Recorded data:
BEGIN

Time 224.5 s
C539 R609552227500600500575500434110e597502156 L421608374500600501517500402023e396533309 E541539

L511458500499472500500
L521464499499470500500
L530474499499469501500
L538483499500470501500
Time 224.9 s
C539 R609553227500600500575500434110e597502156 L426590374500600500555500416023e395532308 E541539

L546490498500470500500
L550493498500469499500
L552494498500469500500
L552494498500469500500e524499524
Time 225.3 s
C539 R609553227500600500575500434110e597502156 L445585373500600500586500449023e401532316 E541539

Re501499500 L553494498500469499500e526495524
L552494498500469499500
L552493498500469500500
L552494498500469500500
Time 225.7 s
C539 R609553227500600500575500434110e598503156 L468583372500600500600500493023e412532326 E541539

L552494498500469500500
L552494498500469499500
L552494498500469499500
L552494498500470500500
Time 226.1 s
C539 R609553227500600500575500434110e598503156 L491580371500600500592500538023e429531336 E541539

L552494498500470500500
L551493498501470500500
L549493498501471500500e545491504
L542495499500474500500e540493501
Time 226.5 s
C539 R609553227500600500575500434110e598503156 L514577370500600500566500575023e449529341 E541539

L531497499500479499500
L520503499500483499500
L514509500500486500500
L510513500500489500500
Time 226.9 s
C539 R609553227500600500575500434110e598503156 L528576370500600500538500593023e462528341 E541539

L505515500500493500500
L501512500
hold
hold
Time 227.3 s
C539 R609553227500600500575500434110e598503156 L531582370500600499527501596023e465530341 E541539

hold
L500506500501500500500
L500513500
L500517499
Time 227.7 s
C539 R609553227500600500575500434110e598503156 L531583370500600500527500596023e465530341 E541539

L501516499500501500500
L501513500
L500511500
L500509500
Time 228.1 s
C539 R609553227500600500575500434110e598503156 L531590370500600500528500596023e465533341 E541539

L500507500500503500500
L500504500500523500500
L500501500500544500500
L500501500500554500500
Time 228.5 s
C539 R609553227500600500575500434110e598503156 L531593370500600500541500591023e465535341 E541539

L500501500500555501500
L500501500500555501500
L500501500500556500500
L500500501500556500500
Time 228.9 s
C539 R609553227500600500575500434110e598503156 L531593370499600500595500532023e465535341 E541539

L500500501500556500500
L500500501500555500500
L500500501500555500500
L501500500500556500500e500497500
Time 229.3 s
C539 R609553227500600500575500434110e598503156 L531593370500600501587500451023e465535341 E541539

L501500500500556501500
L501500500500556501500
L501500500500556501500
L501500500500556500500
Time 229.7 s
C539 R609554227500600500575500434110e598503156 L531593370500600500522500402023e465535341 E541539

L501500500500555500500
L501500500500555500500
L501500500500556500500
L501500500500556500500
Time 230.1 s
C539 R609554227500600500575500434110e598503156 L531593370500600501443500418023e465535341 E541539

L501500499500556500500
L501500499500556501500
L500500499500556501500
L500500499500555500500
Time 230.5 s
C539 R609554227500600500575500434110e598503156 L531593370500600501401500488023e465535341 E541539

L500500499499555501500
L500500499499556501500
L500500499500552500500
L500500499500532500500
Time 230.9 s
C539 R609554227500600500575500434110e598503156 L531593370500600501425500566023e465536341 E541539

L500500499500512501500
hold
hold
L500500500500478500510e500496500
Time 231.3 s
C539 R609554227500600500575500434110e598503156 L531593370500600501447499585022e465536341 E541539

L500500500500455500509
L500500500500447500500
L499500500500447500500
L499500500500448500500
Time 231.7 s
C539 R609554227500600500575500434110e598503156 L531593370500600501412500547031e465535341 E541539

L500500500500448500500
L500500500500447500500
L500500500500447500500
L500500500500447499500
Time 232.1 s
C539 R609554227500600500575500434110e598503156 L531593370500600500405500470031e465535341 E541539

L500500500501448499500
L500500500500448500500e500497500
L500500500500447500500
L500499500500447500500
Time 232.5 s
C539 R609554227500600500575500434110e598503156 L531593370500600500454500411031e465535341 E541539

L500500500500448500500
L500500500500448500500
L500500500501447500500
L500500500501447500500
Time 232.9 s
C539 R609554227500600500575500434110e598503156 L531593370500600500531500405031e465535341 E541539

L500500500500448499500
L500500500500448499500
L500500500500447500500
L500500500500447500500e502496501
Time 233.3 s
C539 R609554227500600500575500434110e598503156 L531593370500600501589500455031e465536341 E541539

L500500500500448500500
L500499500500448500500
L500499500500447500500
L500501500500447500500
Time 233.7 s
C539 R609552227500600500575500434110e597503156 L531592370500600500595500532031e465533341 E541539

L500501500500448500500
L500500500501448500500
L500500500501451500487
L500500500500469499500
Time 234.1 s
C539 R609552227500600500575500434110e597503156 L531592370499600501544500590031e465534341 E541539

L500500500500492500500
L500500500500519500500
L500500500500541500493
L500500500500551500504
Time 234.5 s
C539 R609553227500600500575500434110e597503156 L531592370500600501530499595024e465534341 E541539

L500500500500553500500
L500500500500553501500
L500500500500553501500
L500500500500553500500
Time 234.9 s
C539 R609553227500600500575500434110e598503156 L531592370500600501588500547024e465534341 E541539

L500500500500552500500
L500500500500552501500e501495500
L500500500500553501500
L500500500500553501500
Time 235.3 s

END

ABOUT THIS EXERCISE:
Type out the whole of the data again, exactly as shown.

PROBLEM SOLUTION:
Time 224.5 s
C539 R609552227500600500575500434110e597502156 L421608374500600501517500402023e396533309 E541539

L511458500499472500500
L521464499499470500500
L530474499499469501500
L538483499500470501500
Time 224.9 s
C539 R609553227500600500575500434110e597502156 L426590374500600500555500416023e395532308 E541539

L546490498500470500500
L550493498500469499500
L552494498500469500500
L552494498500469500500e524499524
Time 225.3 s
C539 R609553227500600500575500434110e597502156 L445585373500600500586500449023e401532316 E541539

Re501499500 L553494498500469499500e526495524
L552494498500469499500
L552493498500469500500
L552494498500469500500
Time 225.7 s
C539 R609553227500600500575500434110e598503156 L468583372500600500600500493023e412532326 E541539

L552494498500469500500
L552494498500469499500
L552494498500469499500
L552494498500470500500
Time 226.1 s
C539 R609553227500600500575500434110e598503156 L491580371500600500592500538023e429531336 E541539

L552494498500470500500
L551493498501470500500
L549493498501471500500e545491504
L542495499500474500500e540493501
Time 226.5 s
C539 R609553227500600500575500434110e598503156 L514577370500600500566500575023e449529341 E541539

L531497499500479499500
L520503499500483499500
L514509500500486500500
L510513500500489500500
Time 226.9 s
C539 R609553227500600500575500434110e598503156 L528576370500600500538500593023e462528341 E541539

L505515500500493500500
L501512500
hold
hold
Time 227.3 s
C539 R609553227500600500575500434110e598503156 L531582370500600499527501596023e465530341 E541539

hold
L500506500501500500500
L500513500
L500517499
Time 227.7 s
C539 R609553227500600500575500434110e598503156 L531583370500600500527500596023e465530341 E541539

L501516499500501500500
L501513500
L500511500
L500509500
Time 228.1 s
C539 R609553227500600500575500434110e598503156 L531590370500600500528500596023e465533341 E541539

L500507500500503500500
L500504500500523500500
L500501500500544500500
L500501500500554500500
Time 228.5 s
C539 R609553227500600500575500434110e598503156 L531593370500600500541500591023e465535341 E541539

L500501500500555501500
L500501500500555501500
L500501500500556500500
L500500501500556500500
Time 228.9 s
C539 R609553227500600500575500434110e598503156 L531593370499600500595500532023e465535341 E541539

L500500501500556500500
L500500501500555500500
L500500501500555500500
L501500500500556500500e500497500
Time 229.3 s
C539 R609553227500600500575500434110e598503156 L531593370500600501587500451023e465535341 E541539

L501500500500556501500
L501500500500556501500
L501500500500556501500
L501500500500556500500
Time 229.7 s
C539 R609554227500600500575500434110e598503156 L531593370500600500522500402023e465535341 E541539

L501500500500555500500
L501500500500555500500
L501500500500556500500
L501500500500556500500
Time 230.1 s
C539 R609554227500600500575500434110e598503156 L531593370500600501443500418023e465535341 E541539

L501500499500556500500
L501500499500556501500
L500500499500556501500
L500500499500555500500
Time 230.5 s
C539 R609554227500600500575500434110e598503156 L531593370500600501401500488023e465535341 E541539

L500500499499555501500
L500500499499556501500
L500500499500552500500
L500500499500532500500
Time 230.9 s
C539 R609554227500600500575500434110e598503156 L531593370500600501425500566023e465536341 E541539

L500500499500512501500
hold
hold
L500500500500478500510e500496500
Time 231.3 s
C539 R609554227500600500575500434110e598503156 L531593370500600501447499585022e465536341 E541539

L500500500500455500509
L500500500500447500500
L499500500500447500500
L499500500500448500500
Time 231.7 s
C539 R609554227500600500575500434110e598503156 L531593370500600501412500547031e465535341 E541539

L500500500500448500500
L500500500500447500500
L500500500500447500500
L500500500500447499500
Time 232.1 s
C539 R609554227500600500575500434110e598503156 L531593370500600500405500470031e465535341 E541539

L500500500501448499500
L500500500500448500500e500497500
L500500500500447500500
L500499500500447500500
Time 232.5 s
C539 R609554227500600500575500434110e598503156 L531593370500600500454500411031e465535341 E541539

L500500500500448500500
L500500500500448500500
L500500500501447500500
L500500500501447500500
Time 232.9 s
C539 R609554227500600500575500434110e598503156 L531593370500600500531500405031e465535341 E541539

L500500500500448499500
L500500500500448499500
L500500500500447500500
L500500500500447500500e502496501
Time 233.3 s
C539 R609554227500600500575500434110e598503156 L531593370500600501589500455031e465536341 E541539

L500500500500448500500
L500499500500448500500
L500499500500447500500
L500501500500447500500
Time 233.7 s
C539 R609552227500600500575500434110e597503156 L531592370500600500595500532031e465533341 E541539

L500501500500448500500
L500500500501448500500
L500500500501451500487
L500500500500469499500
Time 234.1 s
C539 R609552227500600500575500434110e597503156 L531592370499600501544500590031e465534341 E541539

L500500500500492500500
L500500500500519500500
L500500500500541500493
L500500500500551500504
Time 234.5 s
C539 R609553227500600500575500434110e597503156 L531592370500600501530499595024e465534341 E541539

L500500500500553500500
L500500500500553501500
L500500500500553501500
L500500500500553500500
Time 234.9 s
C539 R609553227500600500575500434110e598503156 L531592370500600501588500547024e465534341 E541539

L500500500500552500500
L500500500500552501500e501495500
L500500500500553501500
L500500500500553501500
Time 235.3 s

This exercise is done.